Frequently Asked Questions
How can I import CSV files in an ASP.NET Core application?
You can import CSV files in an ASP.NET Core application using IronXL by handling file uploads, parsing CSV data, and mapping it to model class objects. IronXL provides an API to facilitate these tasks efficiently.
What are the benefits of using IronXL for CSV import in C#?
IronXL offers an API that simplifies the process of importing CSV files. It allows you to easily parse data, map it to models, and convert records into JSON, making it an ideal choice for data-driven applications.
Can IronXL parse CSV data into model class objects?

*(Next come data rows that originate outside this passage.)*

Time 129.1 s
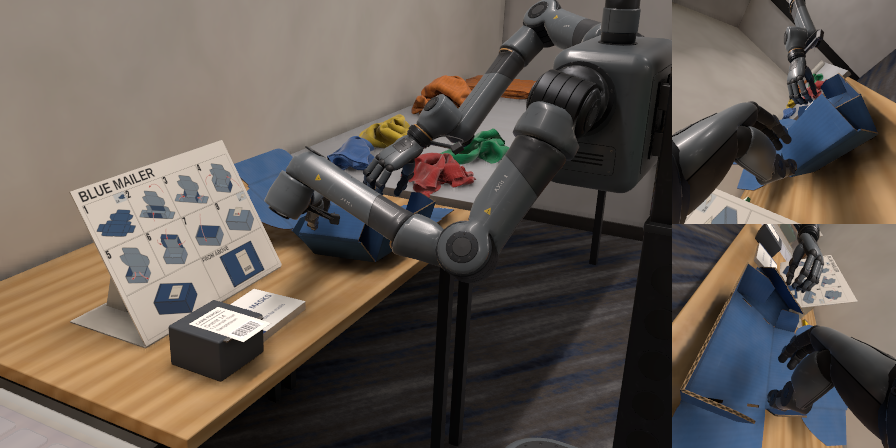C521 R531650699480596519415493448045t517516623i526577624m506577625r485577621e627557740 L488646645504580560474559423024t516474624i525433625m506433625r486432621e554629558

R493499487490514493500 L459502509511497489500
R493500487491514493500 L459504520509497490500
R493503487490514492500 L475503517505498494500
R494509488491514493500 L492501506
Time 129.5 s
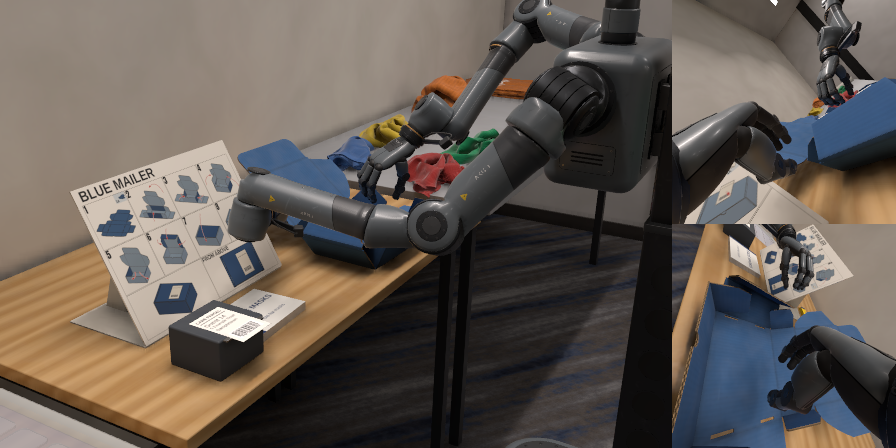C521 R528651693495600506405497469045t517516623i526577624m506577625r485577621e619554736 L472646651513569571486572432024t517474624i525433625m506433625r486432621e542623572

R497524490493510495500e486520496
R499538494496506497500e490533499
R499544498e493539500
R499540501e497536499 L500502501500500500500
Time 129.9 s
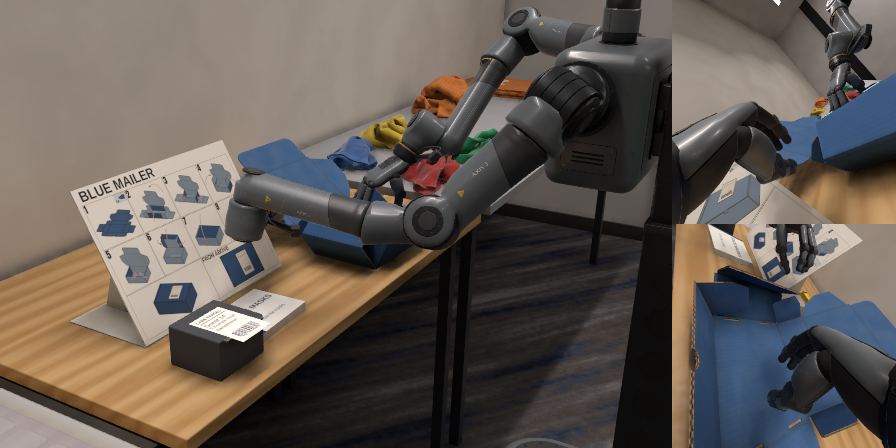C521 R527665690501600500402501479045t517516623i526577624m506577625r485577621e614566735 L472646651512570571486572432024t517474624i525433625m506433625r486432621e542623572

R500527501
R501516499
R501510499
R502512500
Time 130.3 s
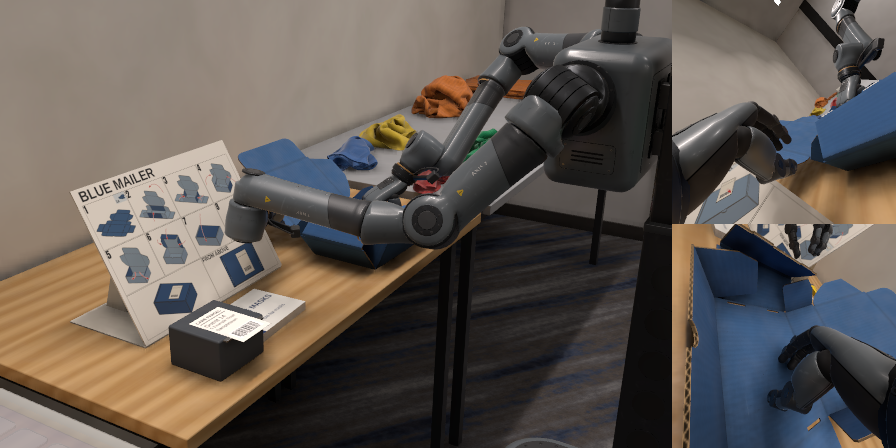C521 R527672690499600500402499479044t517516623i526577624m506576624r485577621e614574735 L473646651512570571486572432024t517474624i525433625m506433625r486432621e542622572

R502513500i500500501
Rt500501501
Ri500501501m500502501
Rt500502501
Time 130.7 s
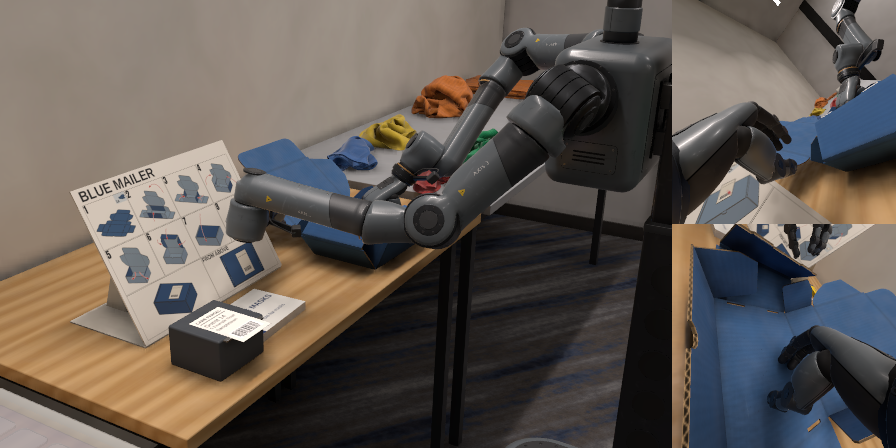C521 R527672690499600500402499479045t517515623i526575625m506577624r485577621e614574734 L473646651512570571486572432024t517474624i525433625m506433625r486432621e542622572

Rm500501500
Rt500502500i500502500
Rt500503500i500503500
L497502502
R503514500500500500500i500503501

Yes, IronXL can parse CSV data into model class objects, allowing you to work with structured data within your .NET application efficiently.
How does IronXL help with database integration when importing CSV files?
IronXL helps with database integration by allowing you to parse CSV data and map it to model objects that can be easily inserted or updated in your database.
Is it possible to return CSV records as JSON using IronXL?
Yes, with IronXL, you can convert CSV records to JSON format, which is useful for creating web APIs or integrating with front-end applications.
What file formats can IronXL handle besides CSV?
In addition to CSV, IronXL can handle various Excel file formats such as XLSX, XLS, and others, providing versatility for different spreadsheet needs.
Does IronXL support large CSV file imports?
IronXL is designed to handle large CSV file imports efficiently, ensuring performance and reliability in data-driven applications.